Prognosis, Coronavirus infections, Coronavirus

Abstract

 Objective: To analyze the forecast accuracy of Brown's exponential smoothing model to predict the spread of COVID-19 in Peru from March 6 to May 30, 2020. Materials and methods: A descriptive study based on a time series analysis conducted from March 6 to May 30, 2020 in Peru. The information on the number of positive cases of COVID-19 (155,671 people) was used.
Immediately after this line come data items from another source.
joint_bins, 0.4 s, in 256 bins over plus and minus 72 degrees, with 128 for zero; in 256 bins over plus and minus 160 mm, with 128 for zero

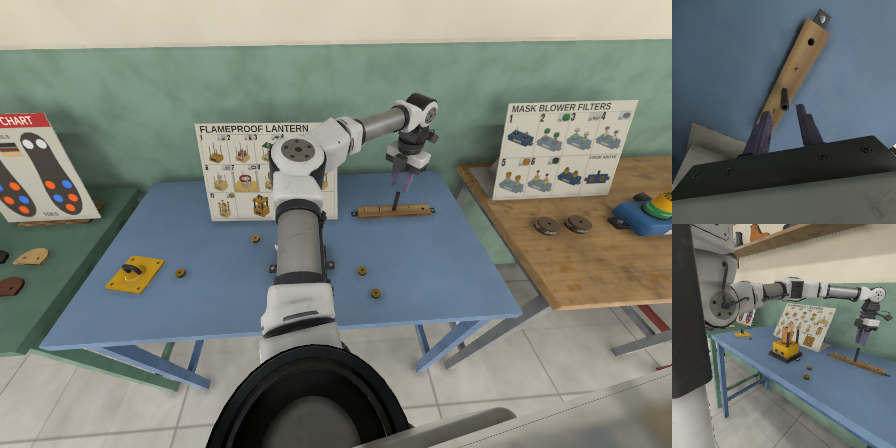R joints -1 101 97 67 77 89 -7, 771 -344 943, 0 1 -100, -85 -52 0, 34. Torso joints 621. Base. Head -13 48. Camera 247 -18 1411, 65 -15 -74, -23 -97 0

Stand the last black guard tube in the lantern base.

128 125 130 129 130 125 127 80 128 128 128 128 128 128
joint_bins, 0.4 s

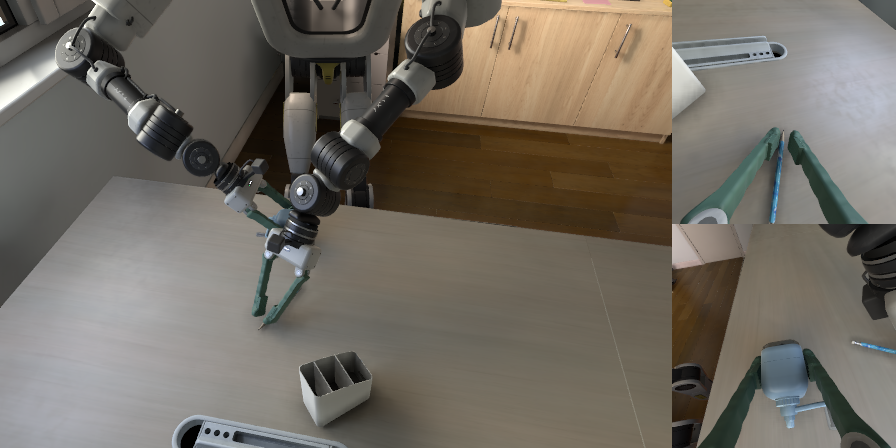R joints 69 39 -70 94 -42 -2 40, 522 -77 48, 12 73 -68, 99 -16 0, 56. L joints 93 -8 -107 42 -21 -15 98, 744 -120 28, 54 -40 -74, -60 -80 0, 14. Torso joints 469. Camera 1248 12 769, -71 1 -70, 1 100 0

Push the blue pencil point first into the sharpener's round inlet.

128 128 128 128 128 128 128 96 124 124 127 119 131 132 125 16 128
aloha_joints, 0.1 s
The prediction method was Brown's exponential smoothing model, which consists in carrying out two exponential smoothings from which the forecast is calculated: the time series values were used in the first smoothing, and the first attenuation series was used in the second one. Accuracy measures used in the research were: mean forecast error (MFE), mean squared error (MSE), mean absolute deviation (MAD) and mean absolute percentage error (MAPE). The coefficient of determination (R2) was used to establish if the data fits the evaluated model. Results: MFE was 156.7, MSE was 506461.3, MAD was 450.6 and MAPE was 9.03 %. R2 accounted for 0.8078. Conclusions: Accuracy error or MAPE was 9.03 % and R2 was 0.8078, which indicates that the data fits by 80.78 % to the evaluated model.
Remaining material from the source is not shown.